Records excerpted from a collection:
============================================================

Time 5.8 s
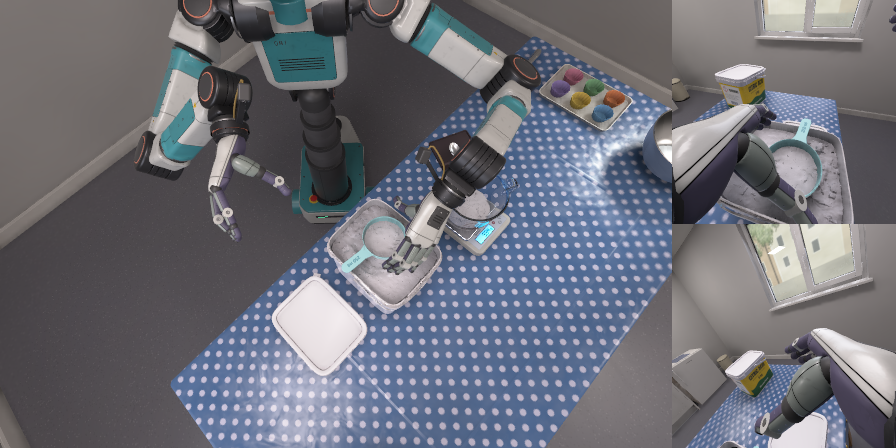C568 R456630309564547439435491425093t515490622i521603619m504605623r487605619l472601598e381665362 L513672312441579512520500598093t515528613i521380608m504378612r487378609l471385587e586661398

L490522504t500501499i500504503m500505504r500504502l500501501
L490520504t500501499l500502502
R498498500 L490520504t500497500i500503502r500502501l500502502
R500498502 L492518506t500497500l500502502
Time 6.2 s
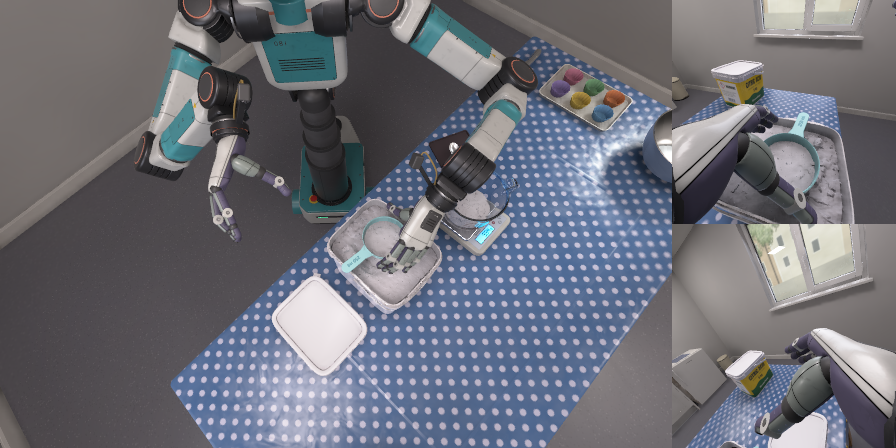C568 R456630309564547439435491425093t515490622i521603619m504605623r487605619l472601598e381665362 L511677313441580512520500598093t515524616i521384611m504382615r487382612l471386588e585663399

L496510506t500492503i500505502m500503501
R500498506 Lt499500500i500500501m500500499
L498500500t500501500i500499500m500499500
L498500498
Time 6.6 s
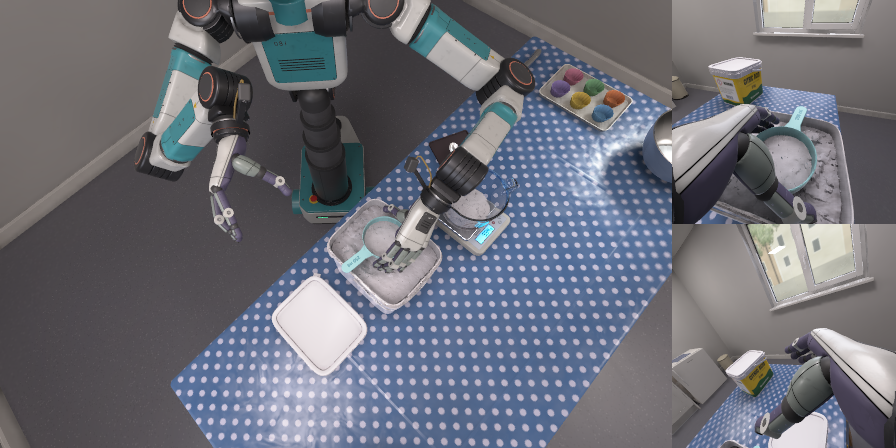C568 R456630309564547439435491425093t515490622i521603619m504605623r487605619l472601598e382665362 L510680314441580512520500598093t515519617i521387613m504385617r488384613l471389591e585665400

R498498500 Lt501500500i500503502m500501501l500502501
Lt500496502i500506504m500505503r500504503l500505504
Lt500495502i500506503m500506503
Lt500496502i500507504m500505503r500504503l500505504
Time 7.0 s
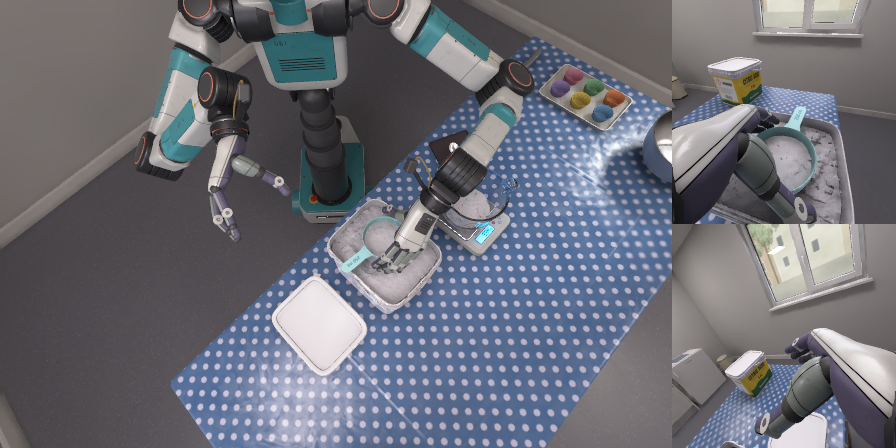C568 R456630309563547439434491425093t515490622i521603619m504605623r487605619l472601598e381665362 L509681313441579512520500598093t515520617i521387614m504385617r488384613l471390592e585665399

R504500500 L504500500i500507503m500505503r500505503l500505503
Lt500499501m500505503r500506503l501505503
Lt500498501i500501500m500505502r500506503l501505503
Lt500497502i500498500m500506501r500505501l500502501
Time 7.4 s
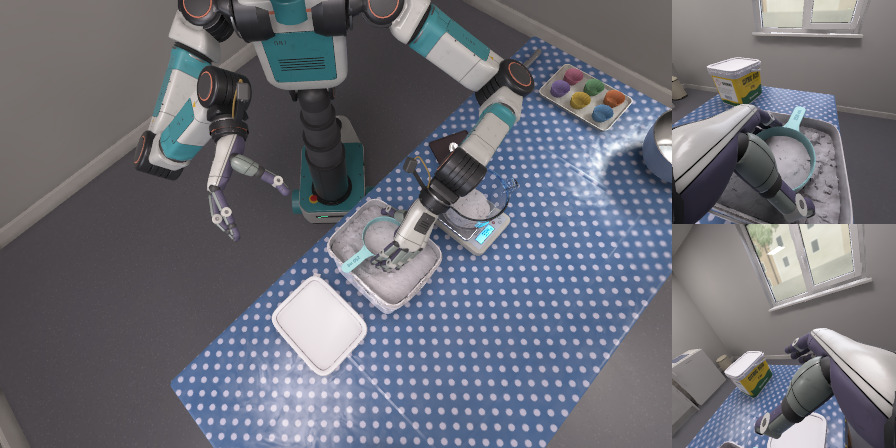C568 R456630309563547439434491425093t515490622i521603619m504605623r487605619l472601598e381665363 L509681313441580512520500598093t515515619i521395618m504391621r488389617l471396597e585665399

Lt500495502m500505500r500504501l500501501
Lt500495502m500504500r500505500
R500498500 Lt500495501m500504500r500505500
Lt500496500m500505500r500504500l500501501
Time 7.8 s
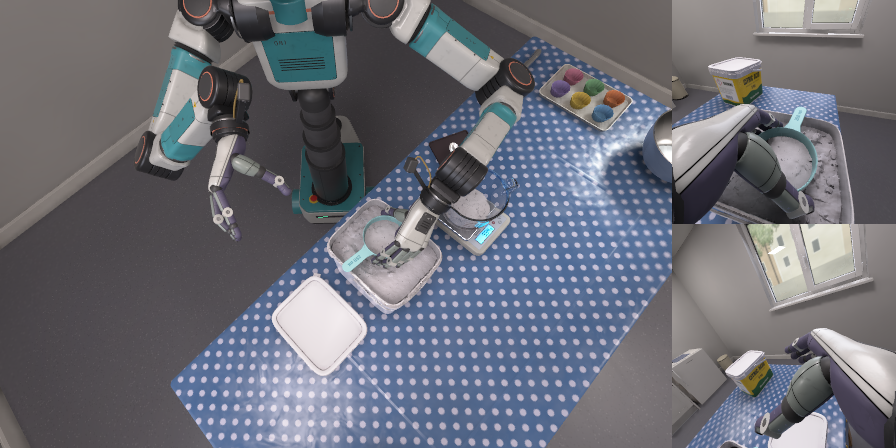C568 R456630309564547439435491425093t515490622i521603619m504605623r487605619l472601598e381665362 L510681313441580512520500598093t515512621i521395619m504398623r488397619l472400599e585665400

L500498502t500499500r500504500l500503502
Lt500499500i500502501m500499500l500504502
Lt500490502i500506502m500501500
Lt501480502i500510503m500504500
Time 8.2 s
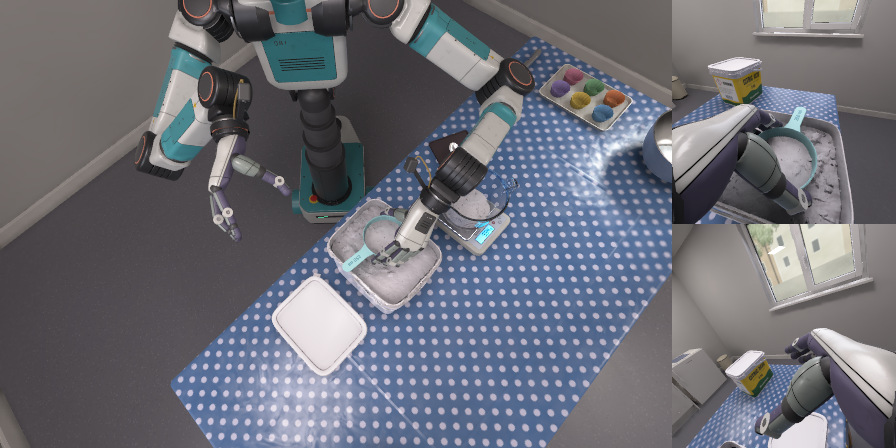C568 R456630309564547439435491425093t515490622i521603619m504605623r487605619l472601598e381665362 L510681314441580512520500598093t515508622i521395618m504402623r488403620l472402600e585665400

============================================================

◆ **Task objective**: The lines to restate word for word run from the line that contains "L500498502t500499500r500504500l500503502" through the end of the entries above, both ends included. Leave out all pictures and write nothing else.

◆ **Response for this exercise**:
L500498502t500499500r500504500l500503502
Lt500499500i500502501m500499500l500504502
Lt500490502i500506502m500501500
Lt501480502i500510503m500504500
Time 8.2 s
C568 R456630309564547439435491425093t515490622i521603619m504605623r487605619l472601598e381665362 L510681314441580512520500598093t515508622i521395618m504402623r488403620l472402600e585665400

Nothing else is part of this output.